Beginning the Analysis Phase.

Today we will work with the superhero dataset
We will apply some basic statistics functions.
- I will discuss these as we compute them.
- Please help out.
- If you have not had a stats class, please ask if you don't understand what we are computing.
Make a copy of the Raw Data tab, call it Working Data
Let's name the fields in the working data tab.
- On the Working Data worksheet select the entire data range.
- On the Formulas tab in the Defined Names select Create from Selection
- Make sure that top row is the only thing selected.
- Press OK.
Check your new names by clicking on the Name Manager in the same area
- If the scope of the name is workbook, it is available everywhere.
- If you set the scope to be worksheet, this will only be available in the worksheet.
- Be careful not to define the same name twice.
Let's start by analyzing the Height field.
- Add a new tab, label this Height
- In A1 put: This worksheet provides a basic analysis of the height field.

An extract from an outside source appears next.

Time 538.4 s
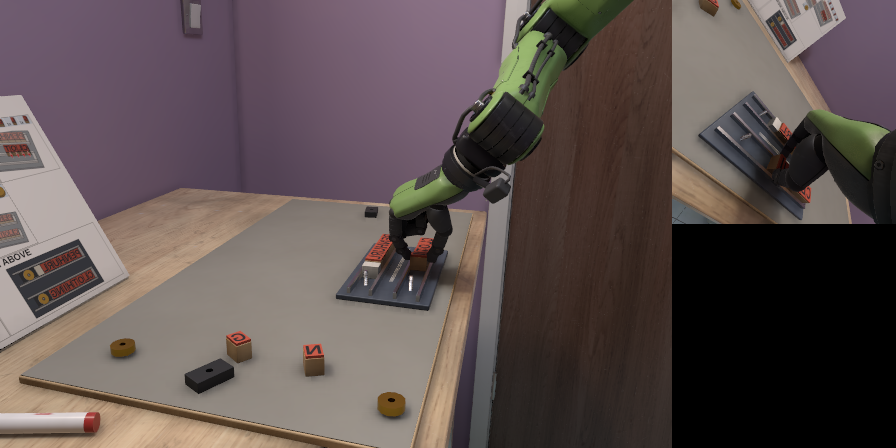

Counting the field is sometimes helpful
- At this stage it will let us know if all of the data is valid
- Move to the Height worksheet.
- In A5 put Numeric
- In B5 put =count(height)
- Did this computation do what you expected?
  - What did you expect?
  - What did it produce?
  - How do we know this is valid?
- There are a few other count functions I would like you to do
  - In A3 put Counts
  - Merge this across A3:B3
  - In A4 put All
  - In B5 put =counta(height)
  - There doesn't seem to be a difference here.
    - Add a sandbox tab.
    - In A1:a3 put 1, 2, 3
    - An A4:A6 put a, b, c
    - In A8 put NA
    - In A9 put na (lower case)
    - Name A1:A9 as list1
      - Use the define name selection in the name manager
      - Set the scope to be sandbox
    - Do a count, counta on list1
    - Add a =countblanks(list1)
    - Add a cell called NA, then =countif(list1, "na"), or better yet, reference the cell.

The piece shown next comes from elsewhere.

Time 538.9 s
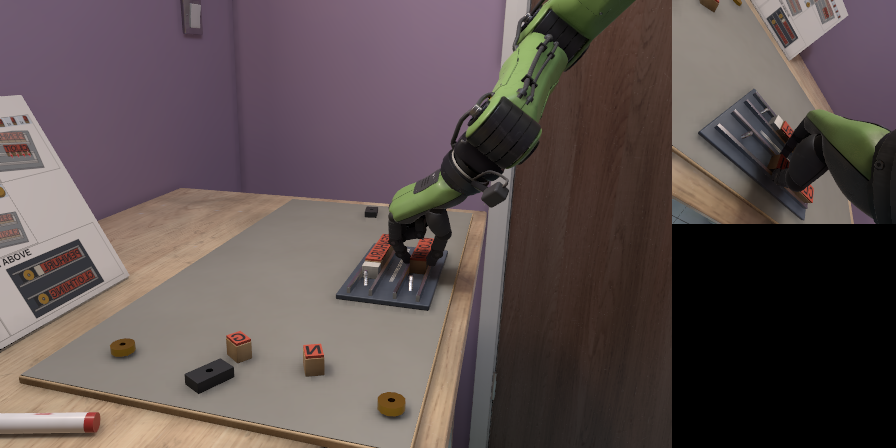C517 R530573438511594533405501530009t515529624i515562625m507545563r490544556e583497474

    - What information can we gather from these four counts?
  - Return to the Height worksheet and add the other two counts.
  - In every stats class you discuss the "measures of central tendency"
    - What are these?
      - Mean
      - Median
      - Mode
      - Midrange
    - Mean
      - This is what is generally meant by "average".
      - Add up all of the numbers and divide by the number of numbers.
      - Should we use the formula?
      - Ok in cell A9 put Mean
      - In B9 put =average(height)
      - What does this tell us?
      - Is this what we expect?
      - Let's go back to the sandbox
        
        Find the average of list1.
        What happened to the other values?
        Change the value in cell A1 to be 10000
        What happened to the mean?
        Outliers change the mean?
    - The median is the middle number
      - Sort the numbers and find the one in the middle.
      - The formula =median(height) will calculate the median
      - Is there anything strange about these results?
        
        Height is approximately normal
        This says that the mean, median and mode are about the same,
        And that the data follows the bell curve.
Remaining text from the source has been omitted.